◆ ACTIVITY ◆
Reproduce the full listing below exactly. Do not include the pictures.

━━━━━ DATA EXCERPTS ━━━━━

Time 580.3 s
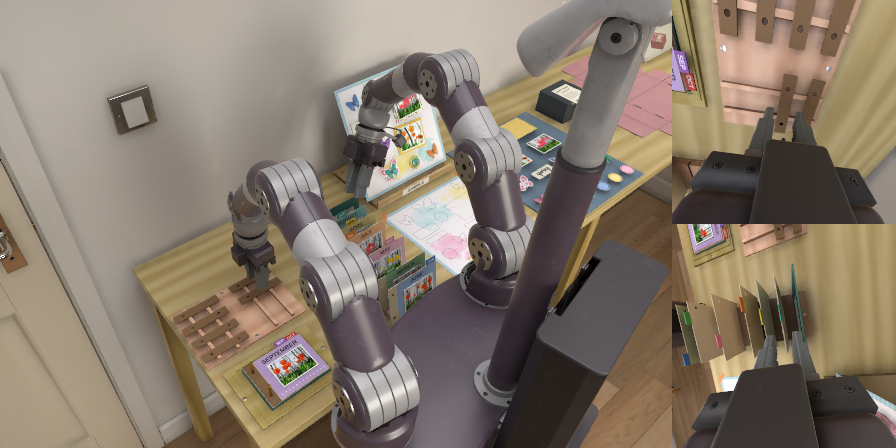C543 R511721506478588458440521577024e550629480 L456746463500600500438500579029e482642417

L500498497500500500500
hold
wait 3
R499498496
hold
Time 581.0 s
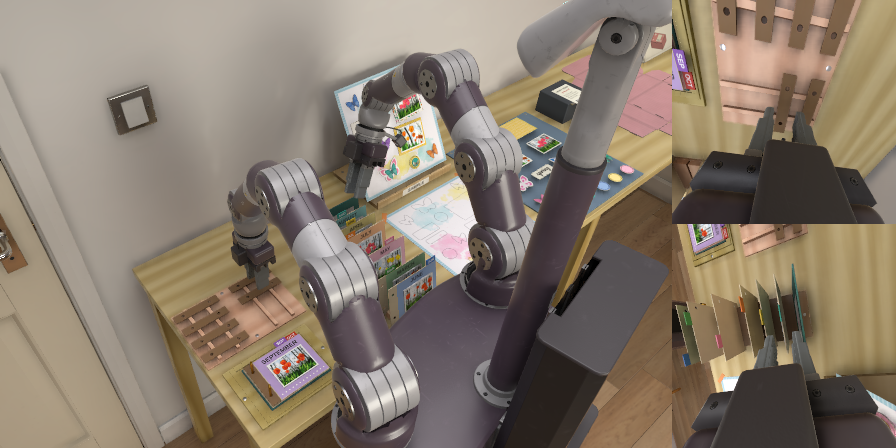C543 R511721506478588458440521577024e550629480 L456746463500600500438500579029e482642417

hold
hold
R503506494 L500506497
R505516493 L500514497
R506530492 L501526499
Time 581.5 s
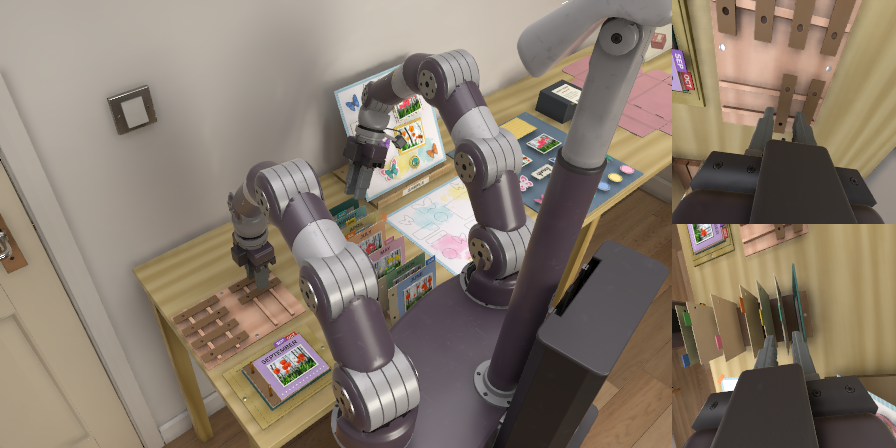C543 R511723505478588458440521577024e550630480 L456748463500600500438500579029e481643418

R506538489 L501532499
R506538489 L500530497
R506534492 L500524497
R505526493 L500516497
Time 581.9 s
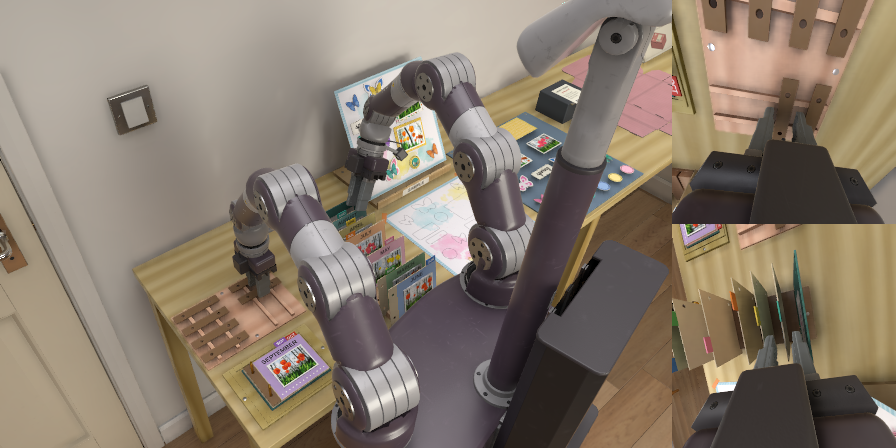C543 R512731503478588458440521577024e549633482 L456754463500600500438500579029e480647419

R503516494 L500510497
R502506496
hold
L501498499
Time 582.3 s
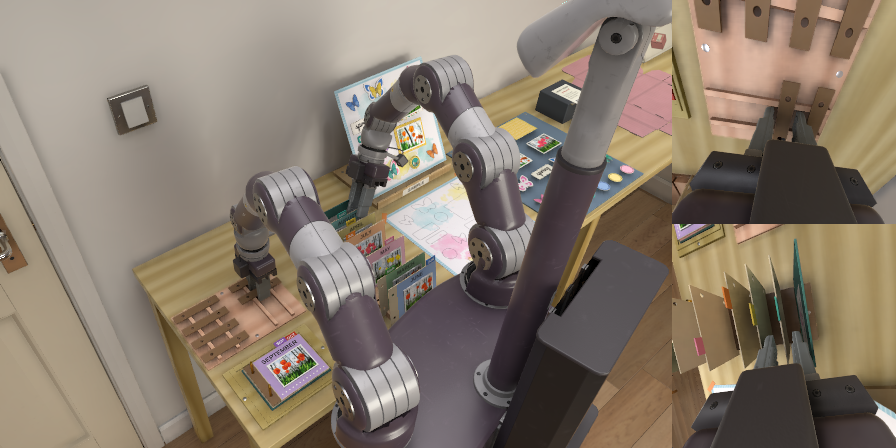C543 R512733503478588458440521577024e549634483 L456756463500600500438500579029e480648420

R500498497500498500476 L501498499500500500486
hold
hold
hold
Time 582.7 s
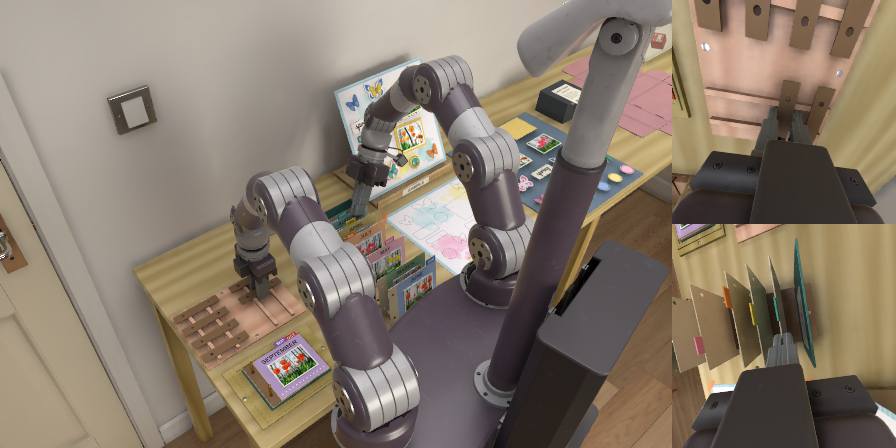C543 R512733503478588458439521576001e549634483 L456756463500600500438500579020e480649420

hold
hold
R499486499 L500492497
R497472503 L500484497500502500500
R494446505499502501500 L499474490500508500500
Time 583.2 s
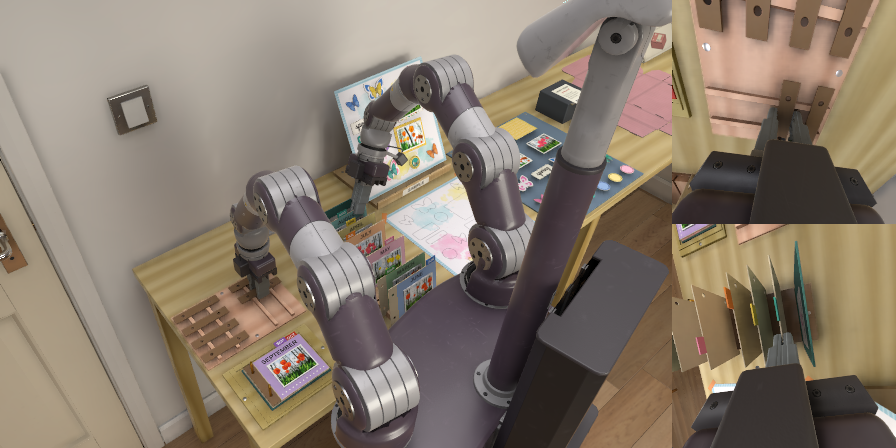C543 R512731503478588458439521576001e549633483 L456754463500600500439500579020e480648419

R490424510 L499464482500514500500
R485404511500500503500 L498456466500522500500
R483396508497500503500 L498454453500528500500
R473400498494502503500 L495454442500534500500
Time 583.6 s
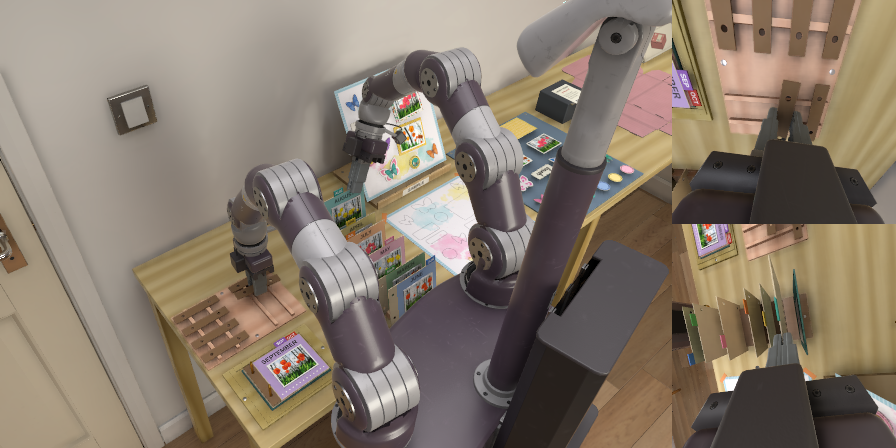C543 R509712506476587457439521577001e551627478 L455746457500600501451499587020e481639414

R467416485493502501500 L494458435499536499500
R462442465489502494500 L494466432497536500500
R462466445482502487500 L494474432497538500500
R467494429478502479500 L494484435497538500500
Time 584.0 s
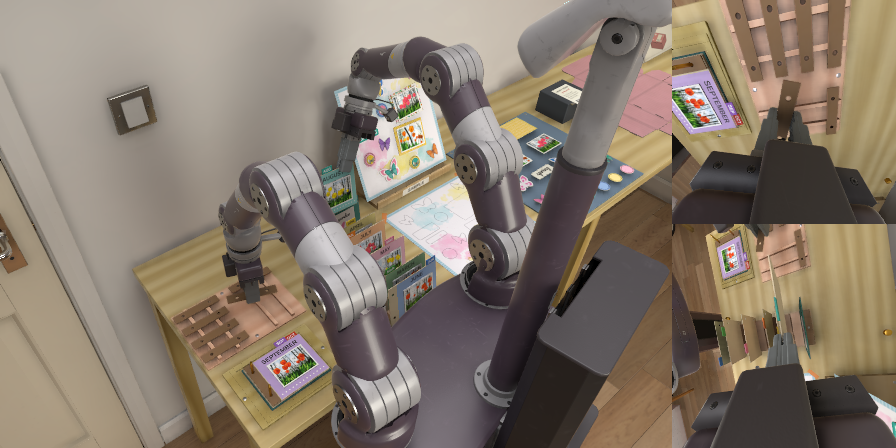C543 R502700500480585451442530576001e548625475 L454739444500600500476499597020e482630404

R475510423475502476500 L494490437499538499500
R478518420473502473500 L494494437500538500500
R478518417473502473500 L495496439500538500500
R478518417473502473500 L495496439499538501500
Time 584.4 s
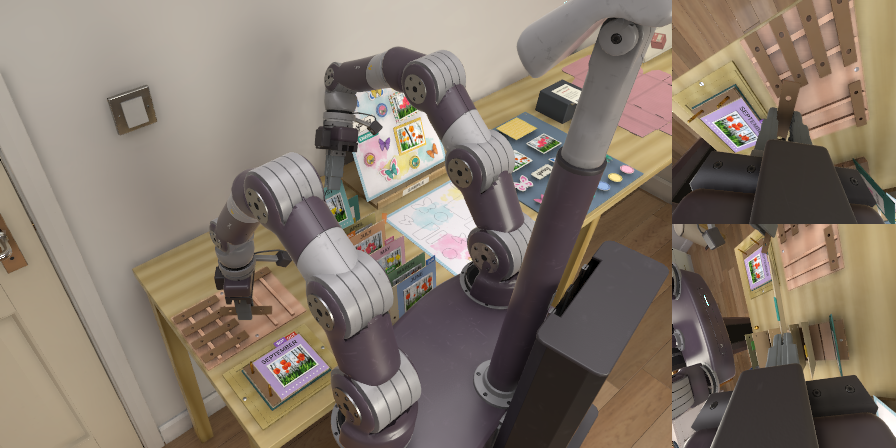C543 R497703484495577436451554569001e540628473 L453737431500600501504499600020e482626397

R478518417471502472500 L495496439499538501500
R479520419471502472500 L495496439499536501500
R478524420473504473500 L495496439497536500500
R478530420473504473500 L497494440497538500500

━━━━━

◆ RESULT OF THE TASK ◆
Time 580.3 s
C543 R511721506478588458440521577024e550629480 L456746463500600500438500579029e482642417

L500498497500500500500
hold
wait 3
R499498496
hold
Time 581.0 s
C543 R511721506478588458440521577024e550629480 L456746463500600500438500579029e482642417

hold
hold
R503506494 L500506497
R505516493 L500514497
R506530492 L501526499
Time 581.5 s
C543 R511723505478588458440521577024e550630480 L456748463500600500438500579029e481643418

R506538489 L501532499
R506538489 L500530497
R506534492 L500524497
R505526493 L500516497
Time 581.9 s
C543 R512731503478588458440521577024e549633482 L456754463500600500438500579029e480647419

R503516494 L500510497
R502506496
hold
L501498499
Time 582.3 s
C543 R512733503478588458440521577024e549634483 L456756463500600500438500579029e480648420

R500498497500498500476 L501498499500500500486
hold
hold
hold
Time 582.7 s
C543 R512733503478588458439521576001e549634483 L456756463500600500438500579020e480649420

hold
hold
R499486499 L500492497
R497472503 L500484497500502500500
R494446505499502501500 L499474490500508500500
Time 583.2 s
C543 R512731503478588458439521576001e549633483 L456754463500600500439500579020e480648419

R490424510 L499464482500514500500
R485404511500500503500 L498456466500522500500
R483396508497500503500 L498454453500528500500
R473400498494502503500 L495454442500534500500
Time 583.6 s
C543 R509712506476587457439521577001e551627478 L455746457500600501451499587020e481639414

R467416485493502501500 L494458435499536499500
R462442465489502494500 L494466432497536500500
R462466445482502487500 L494474432497538500500
R467494429478502479500 L494484435497538500500
Time 584.0 s
C543 R502700500480585451442530576001e548625475 L454739444500600500476499597020e482630404

R475510423475502476500 L494490437499538499500
R478518420473502473500 L494494437500538500500
R478518417473502473500 L495496439500538500500
R478518417473502473500 L495496439499538501500
Time 584.4 s
C543 R497703484495577436451554569001e540628473 L453737431500600501504499600020e482626397

R478518417471502472500 L495496439499538501500
R479520419471502472500 L495496439499536501500
R478524420473504473500 L495496439497536500500
R478530420473504473500 L497494440497538500500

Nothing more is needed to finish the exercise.